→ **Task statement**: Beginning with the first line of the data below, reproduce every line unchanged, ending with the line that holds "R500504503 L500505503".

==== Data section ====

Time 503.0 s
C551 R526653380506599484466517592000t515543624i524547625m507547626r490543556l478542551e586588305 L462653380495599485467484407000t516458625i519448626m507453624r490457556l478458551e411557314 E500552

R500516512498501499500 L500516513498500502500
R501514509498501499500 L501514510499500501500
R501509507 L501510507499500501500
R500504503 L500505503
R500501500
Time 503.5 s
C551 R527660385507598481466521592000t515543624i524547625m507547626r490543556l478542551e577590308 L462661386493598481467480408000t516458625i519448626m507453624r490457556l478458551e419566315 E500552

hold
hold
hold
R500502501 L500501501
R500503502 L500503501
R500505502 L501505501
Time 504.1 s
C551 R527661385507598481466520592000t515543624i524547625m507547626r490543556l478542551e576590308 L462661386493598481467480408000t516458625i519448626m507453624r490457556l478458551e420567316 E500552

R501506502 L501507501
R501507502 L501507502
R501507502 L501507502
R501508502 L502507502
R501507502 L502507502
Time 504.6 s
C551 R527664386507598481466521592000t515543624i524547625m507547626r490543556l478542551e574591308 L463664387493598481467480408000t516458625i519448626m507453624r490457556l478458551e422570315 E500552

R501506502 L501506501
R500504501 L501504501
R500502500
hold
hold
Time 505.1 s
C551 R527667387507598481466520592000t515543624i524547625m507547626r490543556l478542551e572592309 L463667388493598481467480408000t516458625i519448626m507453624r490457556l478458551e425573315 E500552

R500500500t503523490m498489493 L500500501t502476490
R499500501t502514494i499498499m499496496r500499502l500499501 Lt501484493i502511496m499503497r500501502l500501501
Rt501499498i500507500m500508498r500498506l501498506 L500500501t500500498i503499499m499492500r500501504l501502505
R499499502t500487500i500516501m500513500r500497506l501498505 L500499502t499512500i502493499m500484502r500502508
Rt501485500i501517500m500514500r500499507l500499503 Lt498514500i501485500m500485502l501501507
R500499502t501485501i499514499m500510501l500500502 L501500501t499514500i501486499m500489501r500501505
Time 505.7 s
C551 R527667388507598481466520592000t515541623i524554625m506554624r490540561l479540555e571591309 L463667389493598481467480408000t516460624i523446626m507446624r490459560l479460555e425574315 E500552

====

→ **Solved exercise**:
Time 503.0 s
C551 R526653380506599484466517592000t515543624i524547625m507547626r490543556l478542551e586588305 L462653380495599485467484407000t516458625i519448626m507453624r490457556l478458551e411557314 E500552

R500516512498501499500 L500516513498500502500
R501514509498501499500 L501514510499500501500
R501509507 L501510507499500501500
R500504503 L500505503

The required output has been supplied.